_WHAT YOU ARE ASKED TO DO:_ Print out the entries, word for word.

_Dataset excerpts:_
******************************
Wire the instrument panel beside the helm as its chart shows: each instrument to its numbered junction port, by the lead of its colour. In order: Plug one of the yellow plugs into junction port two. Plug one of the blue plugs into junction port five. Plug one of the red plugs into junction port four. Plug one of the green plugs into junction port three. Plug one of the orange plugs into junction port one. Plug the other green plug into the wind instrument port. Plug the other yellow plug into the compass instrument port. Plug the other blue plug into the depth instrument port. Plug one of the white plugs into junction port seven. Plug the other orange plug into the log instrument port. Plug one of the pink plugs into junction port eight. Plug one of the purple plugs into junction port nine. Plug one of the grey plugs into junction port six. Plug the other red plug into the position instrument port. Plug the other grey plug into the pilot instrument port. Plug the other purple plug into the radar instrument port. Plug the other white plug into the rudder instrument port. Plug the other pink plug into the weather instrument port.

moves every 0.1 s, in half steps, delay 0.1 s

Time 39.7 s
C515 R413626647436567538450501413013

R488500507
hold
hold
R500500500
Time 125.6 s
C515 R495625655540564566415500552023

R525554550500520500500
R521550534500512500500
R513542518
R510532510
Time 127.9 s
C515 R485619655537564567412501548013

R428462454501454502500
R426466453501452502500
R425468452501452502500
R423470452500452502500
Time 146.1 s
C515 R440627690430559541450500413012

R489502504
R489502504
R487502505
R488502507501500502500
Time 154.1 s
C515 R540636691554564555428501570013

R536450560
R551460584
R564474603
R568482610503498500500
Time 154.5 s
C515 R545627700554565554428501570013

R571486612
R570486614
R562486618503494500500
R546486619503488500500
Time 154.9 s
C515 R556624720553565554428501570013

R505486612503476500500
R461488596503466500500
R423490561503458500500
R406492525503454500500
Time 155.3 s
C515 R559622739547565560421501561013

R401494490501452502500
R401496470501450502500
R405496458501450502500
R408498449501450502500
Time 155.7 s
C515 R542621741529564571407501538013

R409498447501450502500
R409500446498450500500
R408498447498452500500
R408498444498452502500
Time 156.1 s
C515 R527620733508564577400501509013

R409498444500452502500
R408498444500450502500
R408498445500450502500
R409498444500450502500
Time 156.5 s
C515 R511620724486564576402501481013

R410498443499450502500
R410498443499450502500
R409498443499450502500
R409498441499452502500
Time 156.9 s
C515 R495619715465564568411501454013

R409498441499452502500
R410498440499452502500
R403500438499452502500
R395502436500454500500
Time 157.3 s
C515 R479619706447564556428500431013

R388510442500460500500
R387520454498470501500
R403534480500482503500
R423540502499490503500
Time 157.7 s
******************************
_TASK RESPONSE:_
Wire the instrument panel beside the helm as its chart shows: each instrument to its numbered junction port, by the lead of its colour. In order: Plug one of the yellow plugs into junction port two. Plug one of the blue plugs into junction port five. Plug one of the red plugs into junction port four. Plug one of the green plugs into junction port three. Plug one of the orange plugs into junction port one. Plug the other green plug into the wind instrument port. Plug the other yellow plug into the compass instrument port. Plug the other blue plug into the depth instrument port. Plug one of the white plugs into junction port seven. Plug the other orange plug into the log instrument port. Plug one of the pink plugs into junction port eight. Plug one of the purple plugs into junction port nine. Plug one of the grey plugs into junction port six. Plug the other red plug into the position instrument port. Plug the other grey plug into the pilot instrument port. Plug the other purple plug into the radar instrument port. Plug the other white plug into the rudder instrument port. Plug the other pink plug into the weather instrument port.

moves every 0.1 s, in half steps, delay 0.1 s

Time 39.7 s
C515 R413626647436567538450501413013

R488500507
hold
hold
R500500500
Time 125.6 s
C515 R495625655540564566415500552023

R525554550500520500500
R521550534500512500500
R513542518
R510532510
Time 127.9 s
C515 R485619655537564567412501548013

R428462454501454502500
R426466453501452502500
R425468452501452502500
R423470452500452502500
Time 146.1 s
C515 R440627690430559541450500413012

R489502504
R489502504
R487502505
R488502507501500502500
Time 154.1 s
C515 R540636691554564555428501570013

R536450560
R551460584
R564474603
R568482610503498500500
Time 154.5 s
C515 R545627700554565554428501570013

R571486612
R570486614
R562486618503494500500
R546486619503488500500
Time 154.9 s
C515 R556624720553565554428501570013

R505486612503476500500
R461488596503466500500
R423490561503458500500
R406492525503454500500
Time 155.3 s
C515 R559622739547565560421501561013

R401494490501452502500
R401496470501450502500
R405496458501450502500
R408498449501450502500
Time 155.7 s
C515 R542621741529564571407501538013

R409498447501450502500
R409500446498450500500
R408498447498452500500
R408498444498452502500
Time 156.1 s
C515 R527620733508564577400501509013

R409498444500452502500
R408498444500450502500
R408498445500450502500
R409498444500450502500
Time 156.5 s
C515 R511620724486564576402501481013

R410498443499450502500
R410498443499450502500
R409498443499450502500
R409498441499452502500
Time 156.9 s
C515 R495619715465564568411501454013

R409498441499452502500
R410498440499452502500
R403500438499452502500
R395502436500454500500
Time 157.3 s
C515 R479619706447564556428500431013

R388510442500460500500
R387520454498470501500
R403534480500482503500
R423540502499490503500
Time 157.7 s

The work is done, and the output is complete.